É óbvio que cabe a um político estar atento à realidade e esta chega a maior parte das vezes através dos media, uma realidade que já é em deferido, mas que de certa forma colmata a nossa falta no que a um dom de ubiquidade diz respeito. É óbvio que cabe a um político transmitir a sua mensagem e isso faz-se através dos meios disponíveis, hiperfigurados nos media. Mas, se cada um fizesse bem o seu trabalho não me pareceria haver tanto solavanco conversacional, mediático e político. É como se um fosse a Nêmesis do outro, ou, menos trágico, a memória um do outro.
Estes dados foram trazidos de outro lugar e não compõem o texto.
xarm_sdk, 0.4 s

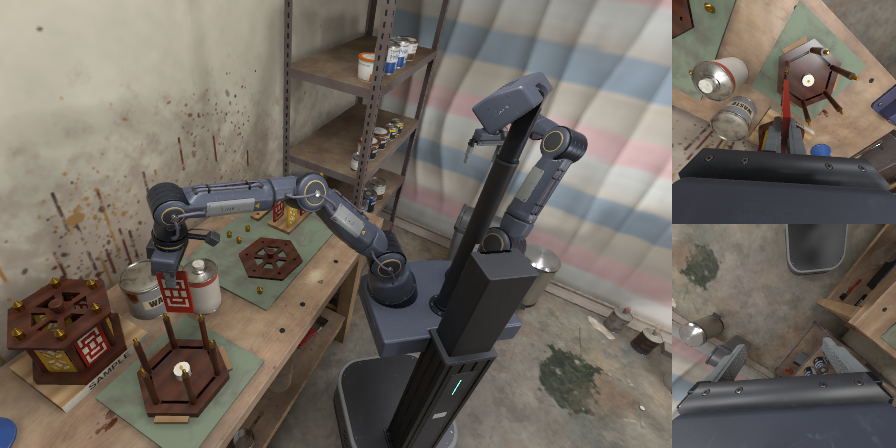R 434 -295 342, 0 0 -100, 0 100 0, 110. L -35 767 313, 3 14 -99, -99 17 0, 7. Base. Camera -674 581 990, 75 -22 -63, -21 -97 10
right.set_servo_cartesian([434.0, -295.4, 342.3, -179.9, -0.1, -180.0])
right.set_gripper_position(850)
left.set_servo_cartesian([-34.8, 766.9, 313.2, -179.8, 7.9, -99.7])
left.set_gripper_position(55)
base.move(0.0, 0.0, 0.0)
Ora, esse movimento é desconcertante no que ao estabelecimento de modelos de pensamento e de acção diz respeito: demasiada informação para ser compreendida, demasiada cedência ao tempo descontínuo das notícias, demasiada similitude do discurso político ao discurso que cabe num título de jornal.
Assim arrastamo-nos para a notícia do jovem criminoso preso em Guantánamo, como se nunca tivéssemos tido notícias de Guantánamo que configuravam abusos jurídicos e éticos, depois giramos para as notícias de violência urbana, como se nunca tivéssemos sabido que esse tipo de confrontos é frequente, sobretudo num bairro que tem uma escola onde continuadamente os professores são "convidados" a silenciarem-se sobre a violência que sobre eles recai, e dos quais só se interessa o país das notícias quando um deles, por acidente ou por saturação aparece finalmente em primeiro plano, depois saltamos para a questão da proposta de produção de energia nuclear que entra na agenda por causa do preço do crude, mas, mesmo a propósito porque a crise é global, temos a notícia de que os portugueses gostam de brincar com um carrinho novo em folha, e vai daí dão que fazer à indústria automóvel e concessionários, depois cai um prédio ou arde outro e fala-se da falta de urbanismo como se não estivéssemos fartos de o saber, ou dos abusos dos dinheiros públicos em empresas privadas ou públicas, ou do enceramento do caso da pequenina Madeleine, como se não soubéssemos que as práticas de investigação dependem da sorte que se tem com a equipa que nos calha em destino, mais os seus humores, e menos o respeito por protocolos rigorosos e universais sobre os procedimentos habituais, isso mesmo acontecendo com a equipa médica quando chegamos ao hospital, ou com o advogado ou o juiz, o professor ou o senhor da repartição que nos vai atender, andamos sujeitos à lei da tômbola existencial.
Hoje li como o Deus monoteísta sobrevalorizou as suas qualidades, assemelhando-se à ideia de um Deus. Tão engraçada a ideia de um deus à procura da sua personalidade.
As notícias têm que ter este ritmo, para nos darem a ilusão que nos dão uma visão periscópica da realidade, mas ou nós lhe ficamos indiferentes, como quem olha sem reagir a areia a passar de um cone para o outro da ampulheta, ou como burro que não reage às zurzidelas da chibata nas orelhas, ou temos que exigir uma outra continuidade na solução dos problemas e no tratamento da notícia que não se compraz com a velocidade da informação-
Li hoje no Público uns textos muito simpáticos sobre Bronislaw Geremek. Não o conhecia, nem de nome. Escreveram que era um grande medievalista e um europeísta convicto. Teria pois uma noção de tempo de acção político curiosa. E tenho pena de não saber mais nada.
Al Gore, no livro já aqui citado, relaciona a perda do pensamento crítico com a perda de influência da imprensa se tomada proporcionalmente com a forte divulgação da mensagem por outros meios de comunicação. Mas eu julgo que nem será por aí, pois se é verdade que na palavra imprensa é-nos dado um tempo mais longo de reflexão, abrir um jornal pejado de opiniões, sem que estas remetam para as respectivas teorias que as fundamentam, podem ter igualmente um efeito suspensivo da razão.
Mas não é isso que também faço aqui neste espaço, contribuindo com mais desordem no universo do significado? É.